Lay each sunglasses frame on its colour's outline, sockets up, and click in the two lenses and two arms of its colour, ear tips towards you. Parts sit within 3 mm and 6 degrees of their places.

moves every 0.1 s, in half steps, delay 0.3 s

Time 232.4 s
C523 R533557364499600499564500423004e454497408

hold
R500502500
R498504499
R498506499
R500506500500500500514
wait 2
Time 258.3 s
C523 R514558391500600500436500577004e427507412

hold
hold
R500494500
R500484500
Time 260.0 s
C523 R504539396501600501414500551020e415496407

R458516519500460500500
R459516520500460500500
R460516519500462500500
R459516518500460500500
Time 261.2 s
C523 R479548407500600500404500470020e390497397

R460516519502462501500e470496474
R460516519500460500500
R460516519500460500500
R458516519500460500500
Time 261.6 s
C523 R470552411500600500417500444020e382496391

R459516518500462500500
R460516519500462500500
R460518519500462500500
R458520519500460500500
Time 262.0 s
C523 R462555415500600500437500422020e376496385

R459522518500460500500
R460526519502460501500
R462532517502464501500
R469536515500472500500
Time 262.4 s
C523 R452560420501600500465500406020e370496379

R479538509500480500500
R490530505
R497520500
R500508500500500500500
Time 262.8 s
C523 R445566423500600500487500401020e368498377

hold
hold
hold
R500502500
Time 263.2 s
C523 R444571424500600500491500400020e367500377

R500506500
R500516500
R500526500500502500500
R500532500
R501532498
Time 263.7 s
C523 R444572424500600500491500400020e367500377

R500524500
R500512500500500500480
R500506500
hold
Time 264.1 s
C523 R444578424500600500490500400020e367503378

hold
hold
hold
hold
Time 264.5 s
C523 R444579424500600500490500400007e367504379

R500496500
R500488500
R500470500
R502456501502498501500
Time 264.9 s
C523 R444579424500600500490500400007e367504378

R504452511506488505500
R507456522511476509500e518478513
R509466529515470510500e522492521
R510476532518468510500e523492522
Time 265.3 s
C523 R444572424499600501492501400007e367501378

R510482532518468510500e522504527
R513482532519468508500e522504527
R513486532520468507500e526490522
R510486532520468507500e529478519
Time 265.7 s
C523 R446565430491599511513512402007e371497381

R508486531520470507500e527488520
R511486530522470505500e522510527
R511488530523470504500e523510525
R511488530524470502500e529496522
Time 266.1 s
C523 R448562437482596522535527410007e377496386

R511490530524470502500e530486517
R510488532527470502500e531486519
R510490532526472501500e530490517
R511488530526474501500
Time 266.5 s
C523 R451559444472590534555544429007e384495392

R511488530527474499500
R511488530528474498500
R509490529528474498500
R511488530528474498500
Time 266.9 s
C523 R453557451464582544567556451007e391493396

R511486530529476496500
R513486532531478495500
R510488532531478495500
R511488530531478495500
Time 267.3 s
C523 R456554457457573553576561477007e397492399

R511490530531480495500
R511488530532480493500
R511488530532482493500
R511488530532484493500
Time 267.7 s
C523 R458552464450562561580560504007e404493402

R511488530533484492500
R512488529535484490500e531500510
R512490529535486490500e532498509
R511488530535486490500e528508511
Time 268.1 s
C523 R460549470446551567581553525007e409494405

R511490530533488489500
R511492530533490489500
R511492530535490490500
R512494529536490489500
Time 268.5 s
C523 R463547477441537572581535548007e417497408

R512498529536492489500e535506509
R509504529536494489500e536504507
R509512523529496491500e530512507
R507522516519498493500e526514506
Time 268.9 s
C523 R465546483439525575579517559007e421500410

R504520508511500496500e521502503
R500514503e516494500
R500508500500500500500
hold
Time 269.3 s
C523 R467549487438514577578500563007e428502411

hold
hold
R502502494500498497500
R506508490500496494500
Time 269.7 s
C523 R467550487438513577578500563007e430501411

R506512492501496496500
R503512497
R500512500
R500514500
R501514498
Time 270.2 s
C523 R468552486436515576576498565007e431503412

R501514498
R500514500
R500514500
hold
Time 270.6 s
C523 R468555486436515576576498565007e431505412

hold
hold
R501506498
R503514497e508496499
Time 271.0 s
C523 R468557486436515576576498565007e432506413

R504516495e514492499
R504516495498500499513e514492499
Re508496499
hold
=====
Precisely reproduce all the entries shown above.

Lay each sunglasses frame on its colour's outline, sockets up, and click in the two lenses and two arms of its colour, ear tips towards you. Parts sit within 3 mm and 6 degrees of their places.

moves every 0.1 s, in half steps, delay 0.3 s

Time 232.4 s
C523 R533557364499600499564500423004e454497408

hold
R500502500
R498504499
R498506499
R500506500500500500514
wait 2
Time 258.3 s
C523 R514558391500600500436500577004e427507412

hold
hold
R500494500
R500484500
Time 260.0 s
C523 R504539396501600501414500551020e415496407

R458516519500460500500
R459516520500460500500
R460516519500462500500
R459516518500460500500
Time 261.2 s
C523 R479548407500600500404500470020e390497397

R460516519502462501500e470496474
R460516519500460500500
R460516519500460500500
R458516519500460500500
Time 261.6 s
C523 R470552411500600500417500444020e382496391

R459516518500462500500
R460516519500462500500
R460518519500462500500
R458520519500460500500
Time 262.0 s
C523 R462555415500600500437500422020e376496385

R459522518500460500500
R460526519502460501500
R462532517502464501500
R469536515500472500500
Time 262.4 s
C523 R452560420501600500465500406020e370496379

R479538509500480500500
R490530505
R497520500
R500508500500500500500
Time 262.8 s
C523 R445566423500600500487500401020e368498377

hold
hold
hold
R500502500
Time 263.2 s
C523 R444571424500600500491500400020e367500377

R500506500
R500516500
R500526500500502500500
R500532500
R501532498
Time 263.7 s
C523 R444572424500600500491500400020e367500377

R500524500
R500512500500500500480
R500506500
hold
Time 264.1 s
C523 R444578424500600500490500400020e367503378

hold
hold
hold
hold
Time 264.5 s
C523 R444579424500600500490500400007e367504379

R500496500
R500488500
R500470500
R502456501502498501500
Time 264.9 s
C523 R444579424500600500490500400007e367504378

R504452511506488505500
R507456522511476509500e518478513
R509466529515470510500e522492521
R510476532518468510500e523492522
Time 265.3 s
C523 R444572424499600501492501400007e367501378

R510482532518468510500e522504527
R513482532519468508500e522504527
R513486532520468507500e526490522
R510486532520468507500e529478519
Time 265.7 s
C523 R446565430491599511513512402007e371497381

R508486531520470507500e527488520
R511486530522470505500e522510527
R511488530523470504500e523510525
R511488530524470502500e529496522
Time 266.1 s
C523 R448562437482596522535527410007e377496386

R511490530524470502500e530486517
R510488532527470502500e531486519
R510490532526472501500e530490517
R511488530526474501500
Time 266.5 s
C523 R451559444472590534555544429007e384495392

R511488530527474499500
R511488530528474498500
R509490529528474498500
R511488530528474498500
Time 266.9 s
C523 R453557451464582544567556451007e391493396

R511486530529476496500
R513486532531478495500
R510488532531478495500
R511488530531478495500
Time 267.3 s
C523 R456554457457573553576561477007e397492399

R511490530531480495500
R511488530532480493500
R511488530532482493500
R511488530532484493500
Time 267.7 s
C523 R458552464450562561580560504007e404493402

R511488530533484492500
R512488529535484490500e531500510
R512490529535486490500e532498509
R511488530535486490500e528508511
Time 268.1 s
C523 R460549470446551567581553525007e409494405

R511490530533488489500
R511492530533490489500
R511492530535490490500
R512494529536490489500
Time 268.5 s
C523 R463547477441537572581535548007e417497408

R512498529536492489500e535506509
R509504529536494489500e536504507
R509512523529496491500e530512507
R507522516519498493500e526514506
Time 268.9 s
C523 R465546483439525575579517559007e421500410

R504520508511500496500e521502503
R500514503e516494500
R500508500500500500500
hold
Time 269.3 s
C523 R467549487438514577578500563007e428502411

hold
hold
R502502494500498497500
R506508490500496494500
Time 269.7 s
C523 R467550487438513577578500563007e430501411

R506512492501496496500
R503512497
R500512500
R500514500
R501514498
Time 270.2 s
C523 R468552486436515576576498565007e431503412

R501514498
R500514500
R500514500
hold
Time 270.6 s
C523 R468555486436515576576498565007e431505412

hold
hold
R501506498
R503514497e508496499
Time 271.0 s
C523 R468557486436515576576498565007e432506413

R504516495e514492499
R504516495498500499513e514492499
Re508496499
hold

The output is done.